So when I first heard about the opening of a cat cafe in New York City, I was like a 12-year-old girl at a One Direction concert. (I was like myself at a One Direction concert.) I soon found out actually experiencing the cat cafe is more like being a normal person at a Phish concert: it never ends and everyone enjoying it possesses the worst taste in everything. I feel it is safe to say that it may be the least amount of fun I have ever had in my life. And I say this as someone who once attended a silent rave while listening to a dead iPod.
For those of you unaware -- because your WiFi connection cut out three years ago or you don't have friends -- the cat cafe first originated in Taipei fifteen years ago. That means it took fifteen years to build a Hub of Disappointment in New York City that has zero relation to the MTA. If you're unsure of what a cat cafe is, I'm not going to elaborate further, because it is the most self-explanatory phrase in the world. Cat Cafe. It's cats + cafe. That's it. It's supposed to be the happiest place on Earth, unless you are deathly allergic to cats, in which case it still manages to be the happiest place on Earth if you're a piece of shit that people want dead.
New York City's cat cafe (called the 'Meow Parlour' because we are now in England) currently has a wait list that extends well into March. You would think it housed something rare and extraordinary, like the entirety of the 27 club (and the half-ghosts of all its future members) resurrected in an underground lair that leads to Atlantis.
Maybe that's an exaggeration, but I figured that, at the very least, there would be cats and coffee present. Those were my standards.
Because what's the first thing you think when you hear the word 'cafe'? Coffee? Is it coffee? Maybe the word you think of is 'coffee.' Because 'cafe' literally translates to 'coffee' in at least seven million different languages. I don't need Rosetta Stone to tell me that statement is true. So I was kind of expecting I'd be able to choke down a latte while in the presence of cats. I don't think that's too much to ask. In case you do not know where this is heading: there was no coffee. Health violations.
Disclaimer: The day I rushed to the cat cafe, I was mildly hungover, unshowered, and there was a gaping wound in my knee, crusted with blood from being dragged across a sewer grate the day before. I wasn't exactly in the most understanding mood for meeting with the world's most unfeeling creatures.
The vast majority of New Yorkers are witches, so the cat cafe saw quite a few cancelations from people afraid of melting in the rain. So I hobbled down to SoHo in an attempt to take someone's newly surrendered spot. I mistakenly walked toward whatever river is down there by mistake, because I am the world's most broken compass. Everyone is surprised when I tell them I am a native New Yorker; no one is surprised when I am late.

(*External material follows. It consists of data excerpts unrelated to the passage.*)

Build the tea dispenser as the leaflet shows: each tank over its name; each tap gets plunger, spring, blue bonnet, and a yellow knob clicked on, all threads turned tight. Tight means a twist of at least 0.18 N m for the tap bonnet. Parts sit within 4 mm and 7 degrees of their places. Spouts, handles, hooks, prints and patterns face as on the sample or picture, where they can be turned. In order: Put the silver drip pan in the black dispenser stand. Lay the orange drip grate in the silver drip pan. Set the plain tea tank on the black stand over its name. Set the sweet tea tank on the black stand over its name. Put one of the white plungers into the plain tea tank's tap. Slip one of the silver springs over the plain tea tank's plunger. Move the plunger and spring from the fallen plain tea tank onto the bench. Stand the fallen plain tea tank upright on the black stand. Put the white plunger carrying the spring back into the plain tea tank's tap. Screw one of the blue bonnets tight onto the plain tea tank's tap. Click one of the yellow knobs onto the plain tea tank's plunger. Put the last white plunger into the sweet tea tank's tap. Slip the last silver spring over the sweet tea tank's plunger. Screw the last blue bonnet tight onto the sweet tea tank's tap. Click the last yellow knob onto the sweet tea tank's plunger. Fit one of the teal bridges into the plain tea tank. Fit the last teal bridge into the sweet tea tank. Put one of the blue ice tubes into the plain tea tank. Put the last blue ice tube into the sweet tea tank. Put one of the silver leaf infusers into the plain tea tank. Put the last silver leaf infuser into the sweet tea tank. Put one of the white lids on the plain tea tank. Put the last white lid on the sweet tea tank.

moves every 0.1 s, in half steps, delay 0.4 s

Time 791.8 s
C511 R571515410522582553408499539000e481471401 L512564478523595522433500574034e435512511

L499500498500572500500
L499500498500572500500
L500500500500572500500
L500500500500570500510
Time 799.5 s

Before entering the cat cafe, my friends and I were required to sign a waiver. I did not read the waiver because it was so long. Maybe there was something in it prohibiting blog posts about how boring it was. I'll find out when I get a cease and desist.
Imagine a room. Imagine cats. Imagine slumber. Now, be bored. That's it. That's the cat cafe. I've ruined the illusion. I've saved you nine dollars.
All of the cats were asleep. None of them responded to love. It was like observing the aforementioned silent rave while sober. People were having fun and I still don't understand why.
And here's the thing: those cats don't owe me shit. They don't owe me niceness or comfort or love or acknowledgement. They're rescues for fuck's sake. I am an asshole for writing this post. This is one of those things that's kind of not about me in any capacity. But my god, those cats were so fucking dull. Interacting with them was like trying to feed a glass of milk to a cardboard cutout of Zac Efron.
I'm aware that cats sleep for an average of 16 hours a day because I have had so many of them. I have a cat right now. He's diabetic and scared of everything and I like him. When I was unemployed in 2013, I essentially was a cat: I slept when I wasn't eating and I gained so much weight and apathy. The weight came off but I no longer care about anything. So I know cats are not dogs, and yet I was still vastly underwhelmed.
There was one three-legged cat which is cool if you like broken things. She was my favorite, because she shifted in her seat at one point.
To be fair, I do think the cafe is doing wonderful things for those cats, truly cares about keeping them healthy and happy and wants to adopt them out to loving homes. That does not change the fact that I would rather struggle through The Bible written entirely in Eteocretan than ever visit again.
The moral of the story is that I wound up paying nine dollars to be silently rejected by sleeping cats for an hour. This is something that happens to me on a daily basis, but by men and for free. Don't make my mistake. Ride the subway less than four times, instead.